The Economist’s 2010 MBA Ranking

Besides the global rankings done annually by The Economist, the British magazine also publishes separate lists for the best schools in North America, Europe, and Asia. How does the latest 2010 ranking compare with Poets&Quants’ assessments?

There are some wide differences of opinion. First off, it’s important to note that the Poets&Quants ranking is based on a weighted blending of the five most influential and regularly published MBA rankings–BusinessWeek, U.S. News & World Report, The Financial Times, The Economist, and Forbes.

The big differences? At the very top, Harvard and Stanford are number one and two in the P&Q ranking. The Economist improbably ranks Harvard fourth in the world and fourth in North America behind Chicago, Dartmouth and Berkeley. It ranks Stanford seventh in the world, behind IESE in Spain and IMD in Switzerland, and fifth in North America. There are greater disparities, however, up and down The Economist’s North American list of 57 schools.

The magazine ranks the University of Southern California’s Marshall School of Business 13th, ahead of Yale, Michigan and Duke, versus the P&Q rank for USC’s business school of 23. The University of Washington’s Foster School fares well by The Economist which ranks it 19th versus a 28th place showing in the Poets&Quants list. Rice University’s Jesse Jones School gets a highly favorable ranking of 26th among North American schools, while it is ranked 46th by P&Q. Penn State’s Smeal School of Business comes it with a 33rd showing, ten places higher than Poets&Quants.

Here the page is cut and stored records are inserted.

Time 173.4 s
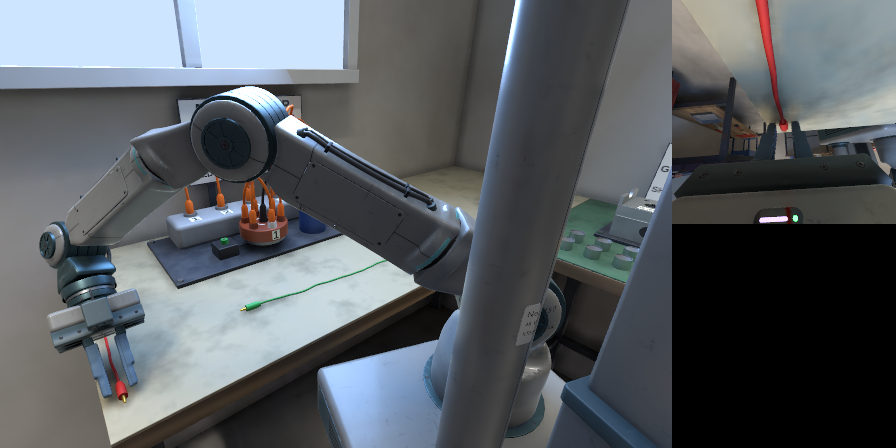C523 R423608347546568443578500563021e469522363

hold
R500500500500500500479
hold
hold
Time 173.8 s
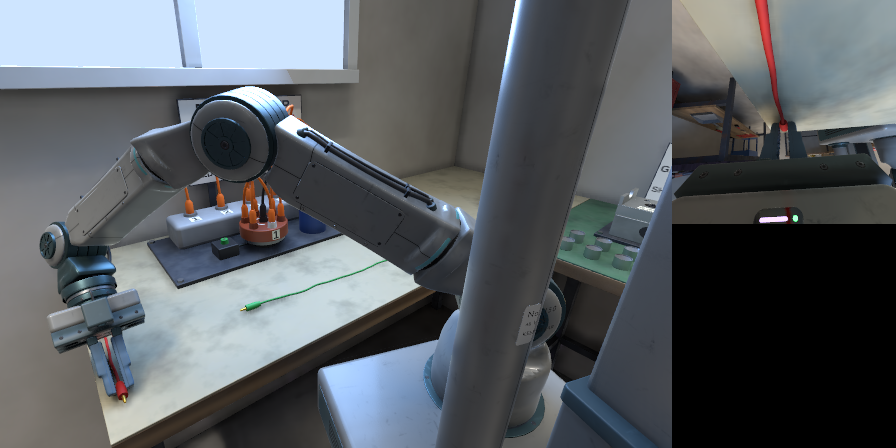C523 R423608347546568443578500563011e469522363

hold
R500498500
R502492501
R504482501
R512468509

What’s behind the differences? Methodology. What a publication chooses to measure and how much weight it places on various metrics largely determine the outcome of all these rankings. The Economist puts 35% of the weight on what it calls “open new career opportunities,” a category that includes such things as percentage of graduates in jobs within three months of graduation as well as the diversity of corporate recruiters who come to campus. Another 35% weight is applied to “personal development/educational experience,” which includes among other things average GMAT scores of incoming students, number of languages on offer and the range of overseas exchange programs. Some 20% of the ranking is based on starting salaries and the increase in pay from pre-MBA compensation. Finally, 10% is based on metrics that take into account how international the alumni are and what graduates think of the school’s alumni network.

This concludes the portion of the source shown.